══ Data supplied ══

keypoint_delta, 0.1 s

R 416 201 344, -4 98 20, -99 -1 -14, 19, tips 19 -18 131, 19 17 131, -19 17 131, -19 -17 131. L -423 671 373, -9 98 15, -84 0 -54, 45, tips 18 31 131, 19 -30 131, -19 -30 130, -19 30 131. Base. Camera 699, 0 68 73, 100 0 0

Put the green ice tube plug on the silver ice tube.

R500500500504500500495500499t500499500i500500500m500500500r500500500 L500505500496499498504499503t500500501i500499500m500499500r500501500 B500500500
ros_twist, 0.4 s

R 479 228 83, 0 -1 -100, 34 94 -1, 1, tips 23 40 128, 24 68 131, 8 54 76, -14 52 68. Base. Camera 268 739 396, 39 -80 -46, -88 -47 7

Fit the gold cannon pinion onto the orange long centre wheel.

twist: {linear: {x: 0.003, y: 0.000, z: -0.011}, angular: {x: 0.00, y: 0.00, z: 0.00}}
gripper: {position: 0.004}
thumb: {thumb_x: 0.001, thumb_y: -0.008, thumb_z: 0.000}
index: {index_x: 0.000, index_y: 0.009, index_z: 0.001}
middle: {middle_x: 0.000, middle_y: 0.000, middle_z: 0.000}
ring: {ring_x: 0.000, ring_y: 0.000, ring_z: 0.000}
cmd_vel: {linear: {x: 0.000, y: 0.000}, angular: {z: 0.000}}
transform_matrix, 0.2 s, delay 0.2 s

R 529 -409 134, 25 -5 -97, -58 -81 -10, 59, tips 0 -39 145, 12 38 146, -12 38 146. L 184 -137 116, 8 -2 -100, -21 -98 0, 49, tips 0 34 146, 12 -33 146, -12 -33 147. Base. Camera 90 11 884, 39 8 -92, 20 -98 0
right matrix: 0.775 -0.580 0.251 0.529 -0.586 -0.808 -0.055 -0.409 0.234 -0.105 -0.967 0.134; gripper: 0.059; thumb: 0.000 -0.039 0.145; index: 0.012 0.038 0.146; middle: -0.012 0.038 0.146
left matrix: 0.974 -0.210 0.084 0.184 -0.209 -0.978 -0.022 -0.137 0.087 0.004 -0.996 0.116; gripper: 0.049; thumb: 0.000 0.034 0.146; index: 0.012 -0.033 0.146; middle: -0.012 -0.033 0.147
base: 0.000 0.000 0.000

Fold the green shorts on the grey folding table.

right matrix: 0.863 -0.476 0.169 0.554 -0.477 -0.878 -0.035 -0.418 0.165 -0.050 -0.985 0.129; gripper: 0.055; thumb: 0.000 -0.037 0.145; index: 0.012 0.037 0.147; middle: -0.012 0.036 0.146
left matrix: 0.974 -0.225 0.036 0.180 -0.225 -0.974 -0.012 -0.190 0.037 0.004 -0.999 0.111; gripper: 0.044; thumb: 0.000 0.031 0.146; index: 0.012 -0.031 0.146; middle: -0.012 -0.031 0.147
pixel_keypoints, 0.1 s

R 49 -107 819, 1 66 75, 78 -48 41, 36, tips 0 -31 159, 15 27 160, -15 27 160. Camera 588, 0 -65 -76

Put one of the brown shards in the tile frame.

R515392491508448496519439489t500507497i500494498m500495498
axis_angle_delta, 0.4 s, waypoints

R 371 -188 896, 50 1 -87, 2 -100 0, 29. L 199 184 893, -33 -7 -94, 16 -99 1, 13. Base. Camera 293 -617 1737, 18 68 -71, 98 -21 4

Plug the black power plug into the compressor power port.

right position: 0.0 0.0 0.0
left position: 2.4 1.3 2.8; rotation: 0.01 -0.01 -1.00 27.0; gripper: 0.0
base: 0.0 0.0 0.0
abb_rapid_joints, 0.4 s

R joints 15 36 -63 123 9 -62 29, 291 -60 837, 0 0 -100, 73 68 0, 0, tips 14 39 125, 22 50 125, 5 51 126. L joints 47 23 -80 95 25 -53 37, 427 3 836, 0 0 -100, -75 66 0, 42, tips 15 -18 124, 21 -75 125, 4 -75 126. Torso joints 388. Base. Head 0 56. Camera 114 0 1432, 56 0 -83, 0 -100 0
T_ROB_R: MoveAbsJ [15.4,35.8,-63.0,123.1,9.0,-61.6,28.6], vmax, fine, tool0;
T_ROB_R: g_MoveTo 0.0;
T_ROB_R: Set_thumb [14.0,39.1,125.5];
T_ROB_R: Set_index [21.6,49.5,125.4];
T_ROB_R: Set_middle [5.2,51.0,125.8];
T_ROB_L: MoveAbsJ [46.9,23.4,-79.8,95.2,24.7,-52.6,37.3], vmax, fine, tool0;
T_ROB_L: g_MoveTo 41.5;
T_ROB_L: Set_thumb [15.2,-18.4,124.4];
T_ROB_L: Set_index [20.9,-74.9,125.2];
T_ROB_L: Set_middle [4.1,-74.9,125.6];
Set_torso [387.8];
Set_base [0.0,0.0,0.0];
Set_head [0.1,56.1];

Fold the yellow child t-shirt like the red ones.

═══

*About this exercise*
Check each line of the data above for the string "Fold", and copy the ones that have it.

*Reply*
Fold the green shorts on the grey folding table.
Fold the yellow child t-shirt like the red ones.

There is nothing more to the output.